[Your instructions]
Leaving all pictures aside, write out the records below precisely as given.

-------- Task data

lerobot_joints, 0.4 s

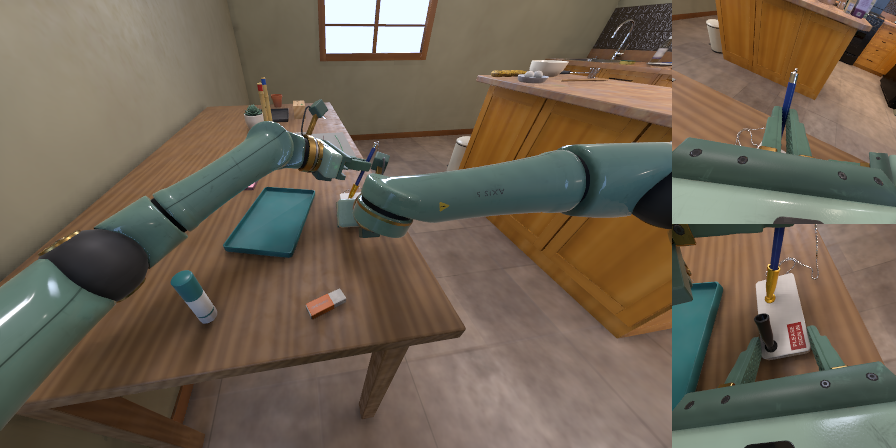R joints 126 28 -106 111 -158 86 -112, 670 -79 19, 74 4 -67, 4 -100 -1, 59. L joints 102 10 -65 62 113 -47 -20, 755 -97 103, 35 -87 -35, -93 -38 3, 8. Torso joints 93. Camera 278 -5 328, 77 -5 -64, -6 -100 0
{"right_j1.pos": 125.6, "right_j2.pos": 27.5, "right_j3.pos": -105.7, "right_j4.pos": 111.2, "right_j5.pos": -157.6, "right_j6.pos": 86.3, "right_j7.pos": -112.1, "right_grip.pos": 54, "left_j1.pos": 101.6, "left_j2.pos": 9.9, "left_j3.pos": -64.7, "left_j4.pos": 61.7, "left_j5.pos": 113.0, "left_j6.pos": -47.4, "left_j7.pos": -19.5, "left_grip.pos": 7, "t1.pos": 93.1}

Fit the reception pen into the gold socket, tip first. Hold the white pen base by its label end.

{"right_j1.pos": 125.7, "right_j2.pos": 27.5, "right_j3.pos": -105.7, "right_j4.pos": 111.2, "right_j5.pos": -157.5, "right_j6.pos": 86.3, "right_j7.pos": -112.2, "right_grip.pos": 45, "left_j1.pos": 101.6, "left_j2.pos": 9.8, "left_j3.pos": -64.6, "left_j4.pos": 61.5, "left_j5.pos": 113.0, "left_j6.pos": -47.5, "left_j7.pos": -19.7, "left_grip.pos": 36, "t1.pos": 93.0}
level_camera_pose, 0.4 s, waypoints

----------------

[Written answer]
lerobot_joints, 0.4 s

R joints 126 28 -106 111 -158 86 -112, 670 -79 19, 74 4 -67, 4 -100 -1, 59. L joints 102 10 -65 62 113 -47 -20, 755 -97 103, 35 -87 -35, -93 -38 3, 8. Torso joints 93. Camera 278 -5 328, 77 -5 -64, -6 -100 0
{"right_j1.pos": 125.6, "right_j2.pos": 27.5, "right_j3.pos": -105.7, "right_j4.pos": 111.2, "right_j5.pos": -157.6, "right_j6.pos": 86.3, "right_j7.pos": -112.1, "right_grip.pos": 54, "left_j1.pos": 101.6, "left_j2.pos": 9.9, "left_j3.pos": -64.7, "left_j4.pos": 61.7, "left_j5.pos": 113.0, "left_j6.pos": -47.4, "left_j7.pos": -19.5, "left_grip.pos": 7, "t1.pos": 93.1}

Fit the reception pen into the gold socket, tip first. Hold the white pen base by its label end.

{"right_j1.pos": 125.7, "right_j2.pos": 27.5, "right_j3.pos": -105.7, "right_j4.pos": 111.2, "right_j5.pos": -157.5, "right_j6.pos": 86.3, "right_j7.pos": -112.2, "right_grip.pos": 45, "left_j1.pos": 101.6, "left_j2.pos": 9.8, "left_j3.pos": -64.6, "left_j4.pos": 61.5, "left_j5.pos": 113.0, "left_j6.pos": -47.5, "left_j7.pos": -19.7, "left_grip.pos": 36, "t1.pos": 93.0}
level_camera_pose, 0.4 s, waypoints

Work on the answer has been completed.